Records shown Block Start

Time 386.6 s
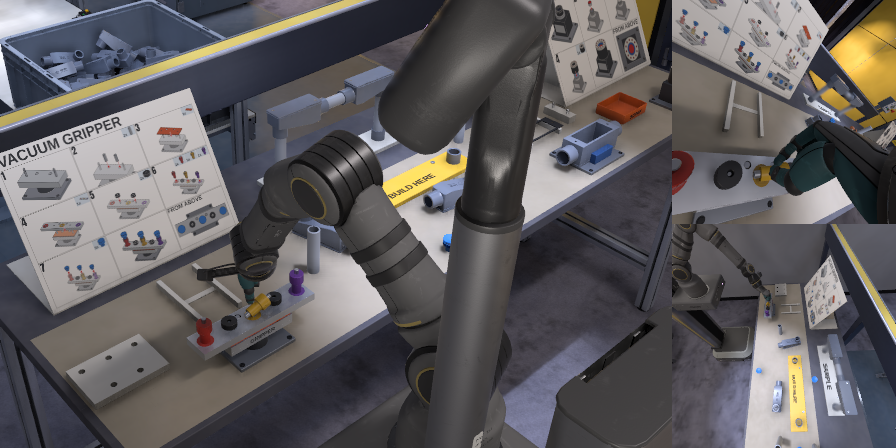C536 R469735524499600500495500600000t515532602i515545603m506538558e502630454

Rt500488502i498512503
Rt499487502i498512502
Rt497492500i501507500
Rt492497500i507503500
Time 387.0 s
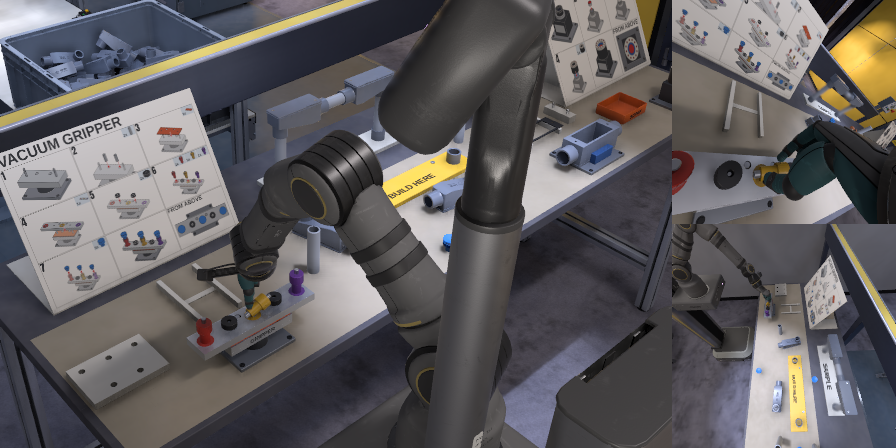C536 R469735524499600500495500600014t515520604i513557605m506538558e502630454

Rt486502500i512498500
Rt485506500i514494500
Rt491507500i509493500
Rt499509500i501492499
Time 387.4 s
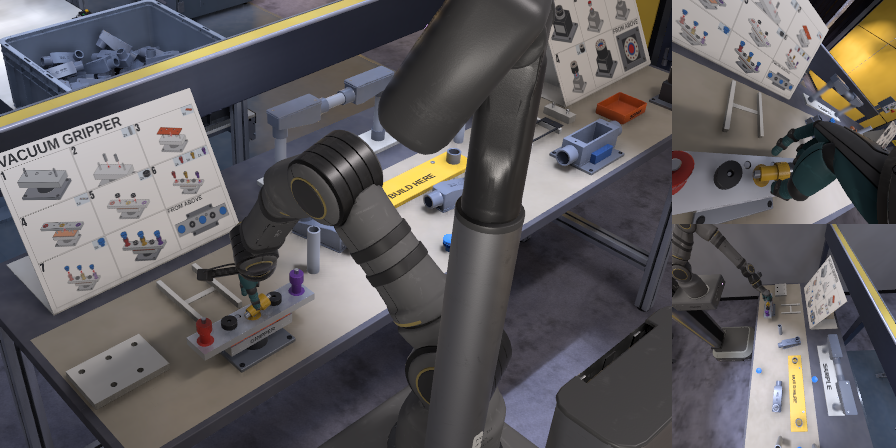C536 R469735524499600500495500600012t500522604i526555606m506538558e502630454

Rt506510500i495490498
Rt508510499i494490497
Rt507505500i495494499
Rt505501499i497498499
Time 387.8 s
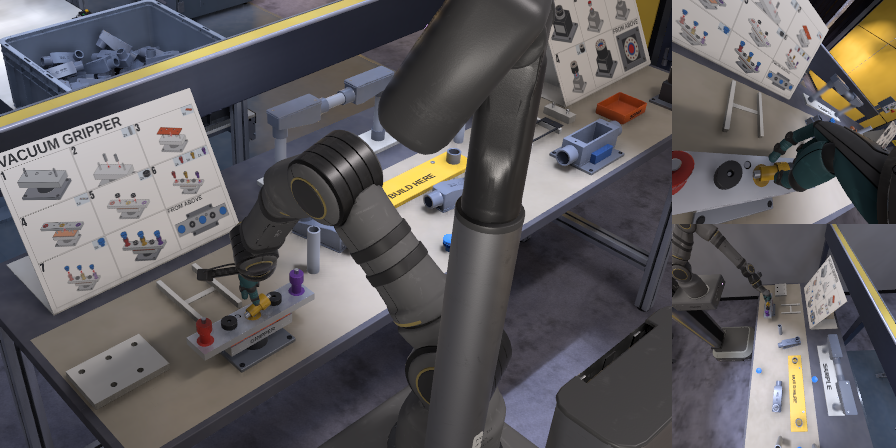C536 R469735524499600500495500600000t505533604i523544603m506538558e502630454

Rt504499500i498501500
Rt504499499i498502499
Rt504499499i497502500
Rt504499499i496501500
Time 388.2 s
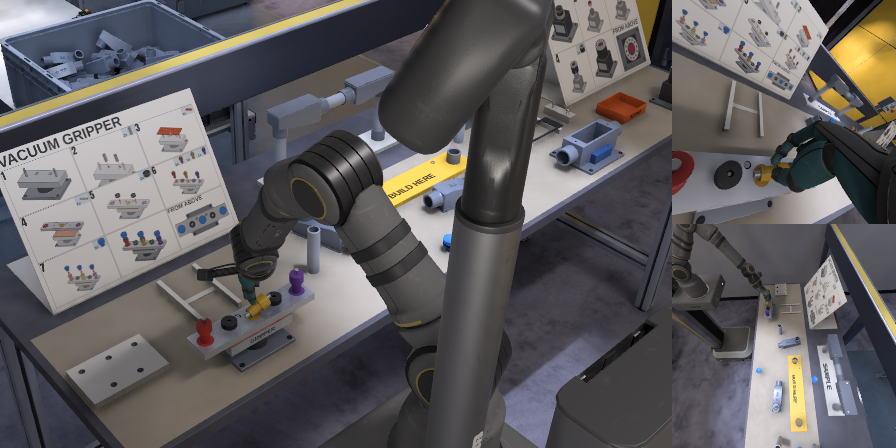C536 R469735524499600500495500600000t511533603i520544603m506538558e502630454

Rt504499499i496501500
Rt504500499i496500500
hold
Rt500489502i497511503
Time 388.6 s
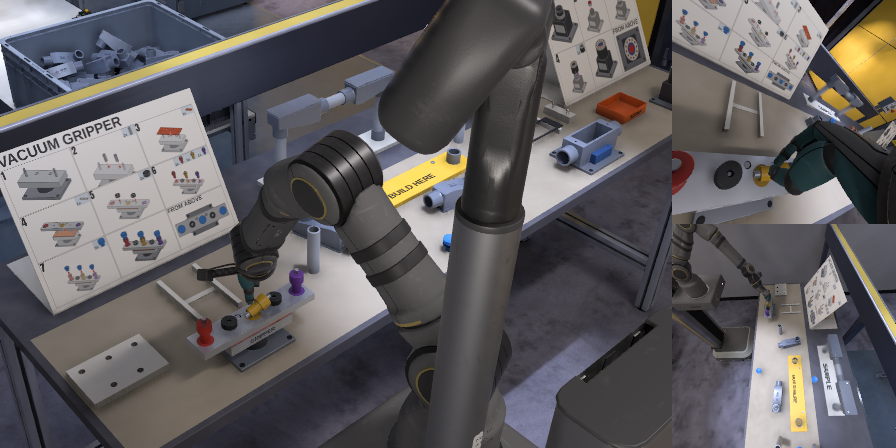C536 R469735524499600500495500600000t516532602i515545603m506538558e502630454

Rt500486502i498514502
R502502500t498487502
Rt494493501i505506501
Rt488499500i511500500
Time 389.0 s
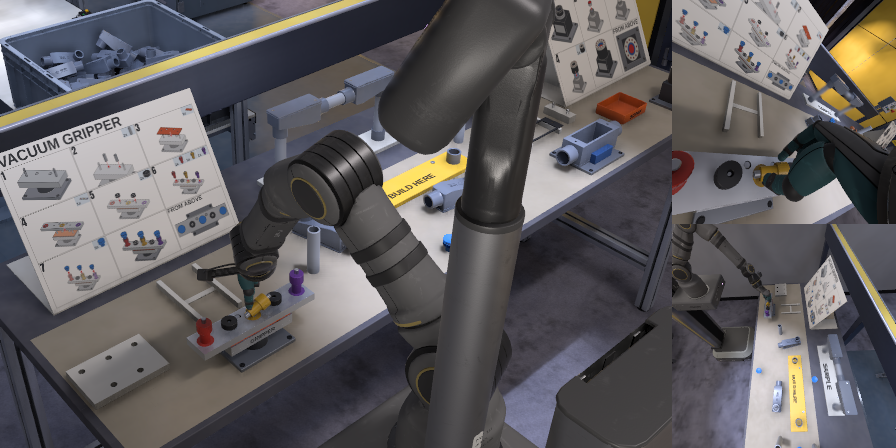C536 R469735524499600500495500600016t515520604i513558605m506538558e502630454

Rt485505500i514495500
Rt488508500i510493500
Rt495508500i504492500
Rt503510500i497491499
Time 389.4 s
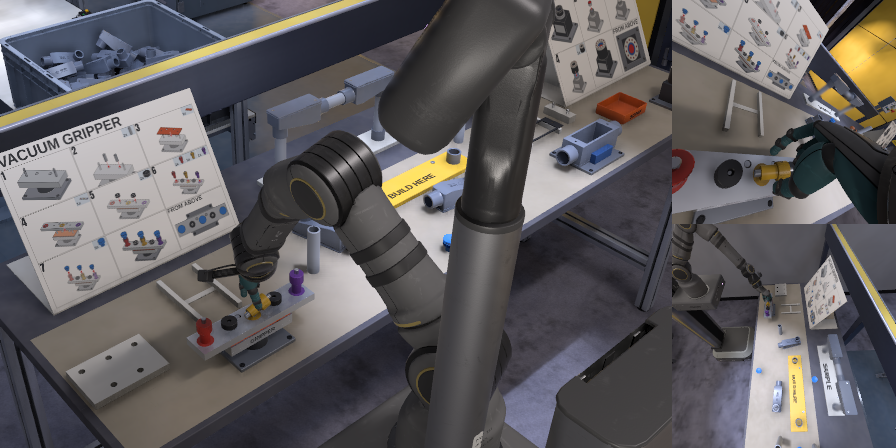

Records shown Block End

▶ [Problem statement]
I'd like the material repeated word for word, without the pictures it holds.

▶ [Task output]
Time 386.6 s
C536 R469735524499600500495500600000t515532602i515545603m506538558e502630454

Rt500488502i498512503
Rt499487502i498512502
Rt497492500i501507500
Rt492497500i507503500
Time 387.0 s
C536 R469735524499600500495500600014t515520604i513557605m506538558e502630454

Rt486502500i512498500
Rt485506500i514494500
Rt491507500i509493500
Rt499509500i501492499
Time 387.4 s
C536 R469735524499600500495500600012t500522604i526555606m506538558e502630454

Rt506510500i495490498
Rt508510499i494490497
Rt507505500i495494499
Rt505501499i497498499
Time 387.8 s
C536 R469735524499600500495500600000t505533604i523544603m506538558e502630454

Rt504499500i498501500
Rt504499499i498502499
Rt504499499i497502500
Rt504499499i496501500
Time 388.2 s
C536 R469735524499600500495500600000t511533603i520544603m506538558e502630454

Rt504499499i496501500
Rt504500499i496500500
hold
Rt500489502i497511503
Time 388.6 s
C536 R469735524499600500495500600000t516532602i515545603m506538558e502630454

Rt500486502i498514502
R502502500t498487502
Rt494493501i505506501
Rt488499500i511500500
Time 389.0 s
C536 R469735524499600500495500600016t515520604i513558605m506538558e502630454

Rt485505500i514495500
Rt488508500i510493500
Rt495508500i504492500
Rt503510500i497491499
Time 389.4 s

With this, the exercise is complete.